Early puberty could be inserted in to this phenomenon of secular trend as a form with genetically fixed auxological features, and it could be defined as a “paraphysiological” condition. In agreement with this hypothesis, we observed in our patients that final height was significantly affected only by height at pubertal onset and by target height, characteristics that are also described in normal puberty,12 and that treatment did not appear to improve the initial height prognosis. We must point out, however, that these results need confirmation; the small number of patients with poor prognosis at onset, in fact, could blunt positive results.

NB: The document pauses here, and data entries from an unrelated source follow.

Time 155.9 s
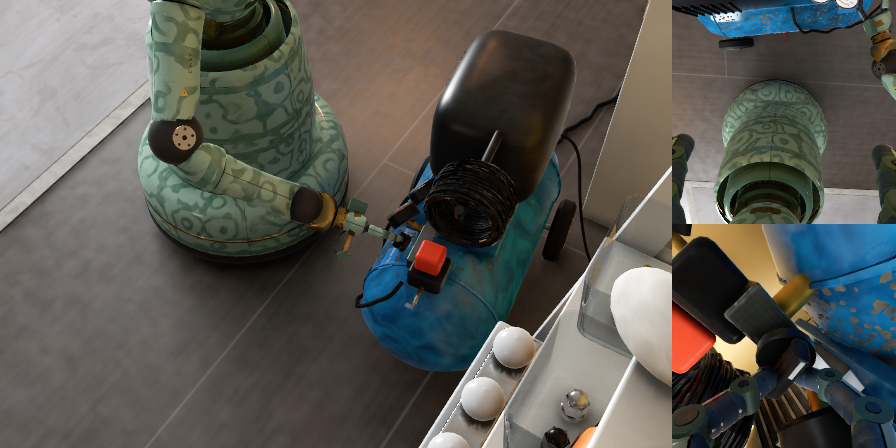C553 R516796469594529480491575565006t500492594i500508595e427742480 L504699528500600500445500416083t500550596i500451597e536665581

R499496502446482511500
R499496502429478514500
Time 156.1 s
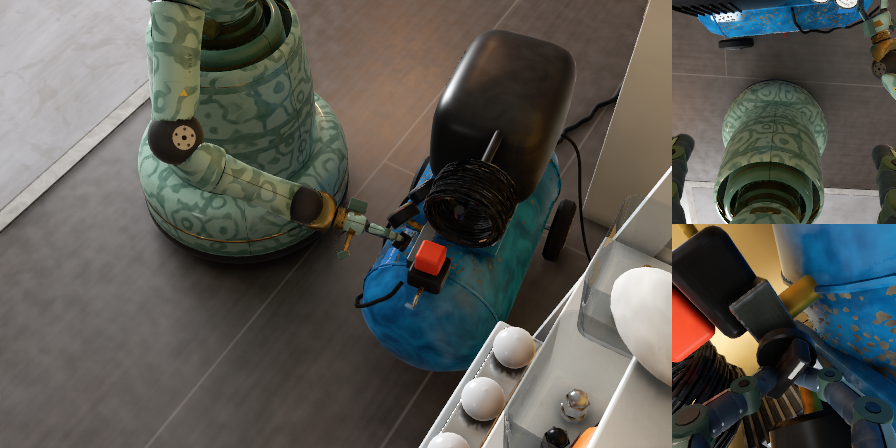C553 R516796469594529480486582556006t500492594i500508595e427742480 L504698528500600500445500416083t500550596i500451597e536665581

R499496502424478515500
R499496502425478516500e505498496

However, all authors agreed that the age of menarche, in the past 20 years, has remained unchanged, at ∼ 12 years , although there are some slight ethnic differences. Marti-Henneberg and Vizmanos,30 in a sample of 163 girls from north east Spain, found a negative correlation between pubertal onset and its duration, so they concluded that the duration of puberty in girls depended on the timing of its onset. In our study, the untreated girls showed a regular and fairly quick progression of pubertal signs and onset of menarche at a mean age of 10.8 years. However, we assume that these differences in pubertal development between our girls and those examined by Marti-Henneberg and Vizmanos might be determined by ethnic/genetic factors that did not affect the final height. In fact, in our experience, early puberty is associated with a satisfactory height prognosis that is not significantly modified by treatment, except perhaps in some selected cases. In addition, the observation that height at menarche was achieved at different times, but was similar in the two groups, indicates a predetermined auxological destiny in subjects with early puberty, which is unaffected by treatment.
Finally, we have to point out that our study evaluated only the auxological results of LHRH analogue treatment. However, other factors might justify treatment and should be considered by paediatricians when deciding on treatment—for example, important emotional and cognitive difficulties that can sometimes affect girls with precocious pubertal development.